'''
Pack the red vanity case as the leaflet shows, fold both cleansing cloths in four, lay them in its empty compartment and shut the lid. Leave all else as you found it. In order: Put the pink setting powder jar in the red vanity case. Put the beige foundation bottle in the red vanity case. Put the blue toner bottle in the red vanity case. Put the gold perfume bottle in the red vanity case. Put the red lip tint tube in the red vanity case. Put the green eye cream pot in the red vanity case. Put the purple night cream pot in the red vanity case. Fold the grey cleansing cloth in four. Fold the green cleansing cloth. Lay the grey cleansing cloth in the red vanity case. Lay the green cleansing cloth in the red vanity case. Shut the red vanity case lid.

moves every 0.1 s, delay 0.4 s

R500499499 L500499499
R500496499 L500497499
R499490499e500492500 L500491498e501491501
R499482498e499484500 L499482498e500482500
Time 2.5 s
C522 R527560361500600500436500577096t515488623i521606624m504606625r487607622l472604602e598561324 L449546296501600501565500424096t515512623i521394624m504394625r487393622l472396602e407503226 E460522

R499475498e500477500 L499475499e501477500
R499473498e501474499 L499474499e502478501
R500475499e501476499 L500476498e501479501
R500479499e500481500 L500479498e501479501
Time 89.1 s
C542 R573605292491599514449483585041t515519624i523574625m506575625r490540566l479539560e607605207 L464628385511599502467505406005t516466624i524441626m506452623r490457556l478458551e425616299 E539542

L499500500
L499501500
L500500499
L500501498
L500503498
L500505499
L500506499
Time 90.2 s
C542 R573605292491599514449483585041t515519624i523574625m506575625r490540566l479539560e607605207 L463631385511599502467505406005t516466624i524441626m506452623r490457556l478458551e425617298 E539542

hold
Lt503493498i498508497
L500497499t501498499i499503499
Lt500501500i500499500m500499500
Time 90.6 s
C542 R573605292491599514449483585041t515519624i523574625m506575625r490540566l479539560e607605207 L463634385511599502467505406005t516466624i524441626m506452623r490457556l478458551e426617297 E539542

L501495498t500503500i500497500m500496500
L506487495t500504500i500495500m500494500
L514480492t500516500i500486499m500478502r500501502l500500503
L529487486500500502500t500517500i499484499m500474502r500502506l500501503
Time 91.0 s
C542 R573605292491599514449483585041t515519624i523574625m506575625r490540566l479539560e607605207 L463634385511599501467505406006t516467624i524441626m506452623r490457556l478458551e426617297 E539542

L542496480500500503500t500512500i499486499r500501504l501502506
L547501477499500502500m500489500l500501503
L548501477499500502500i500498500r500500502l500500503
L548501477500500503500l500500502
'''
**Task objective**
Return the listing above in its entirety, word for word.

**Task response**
Pack the red vanity case as the leaflet shows, fold both cleansing cloths in four, lay them in its empty compartment and shut the lid. Leave all else as you found it. In order: Put the pink setting powder jar in the red vanity case. Put the beige foundation bottle in the red vanity case. Put the blue toner bottle in the red vanity case. Put the gold perfume bottle in the red vanity case. Put the red lip tint tube in the red vanity case. Put the green eye cream pot in the red vanity case. Put the purple night cream pot in the red vanity case. Fold the grey cleansing cloth in four. Fold the green cleansing cloth. Lay the grey cleansing cloth in the red vanity case. Lay the green cleansing cloth in the red vanity case. Shut the red vanity case lid.

moves every 0.1 s, delay 0.4 s

R500499499 L500499499
R500496499 L500497499
R499490499e500492500 L500491498e501491501
R499482498e499484500 L499482498e500482500
Time 2.5 s
C522 R527560361500600500436500577096t515488623i521606624m504606625r487607622l472604602e598561324 L449546296501600501565500424096t515512623i521394624m504394625r487393622l472396602e407503226 E460522

R499475498e500477500 L499475499e501477500
R499473498e501474499 L499474499e502478501
R500475499e501476499 L500476498e501479501
R500479499e500481500 L500479498e501479501
Time 89.1 s
C542 R573605292491599514449483585041t515519624i523574625m506575625r490540566l479539560e607605207 L464628385511599502467505406005t516466624i524441626m506452623r490457556l478458551e425616299 E539542

L499500500
L499501500
L500500499
L500501498
L500503498
L500505499
L500506499
Time 90.2 s
C542 R573605292491599514449483585041t515519624i523574625m506575625r490540566l479539560e607605207 L463631385511599502467505406005t516466624i524441626m506452623r490457556l478458551e425617298 E539542

hold
Lt503493498i498508497
L500497499t501498499i499503499
Lt500501500i500499500m500499500
Time 90.6 s
C542 R573605292491599514449483585041t515519624i523574625m506575625r490540566l479539560e607605207 L463634385511599502467505406005t516466624i524441626m506452623r490457556l478458551e426617297 E539542

L501495498t500503500i500497500m500496500
L506487495t500504500i500495500m500494500
L514480492t500516500i500486499m500478502r500501502l500500503
L529487486500500502500t500517500i499484499m500474502r500502506l500501503
Time 91.0 s
C542 R573605292491599514449483585041t515519624i523574625m506575625r490540566l479539560e607605207 L463634385511599501467505406006t516467624i524441626m506452623r490457556l478458551e426617297 E539542

L542496480500500503500t500512500i499486499r500501504l501502506
L547501477499500502500m500489500l500501503
L548501477499500502500i500498500r500500502l500500503
L548501477500500503500l500500502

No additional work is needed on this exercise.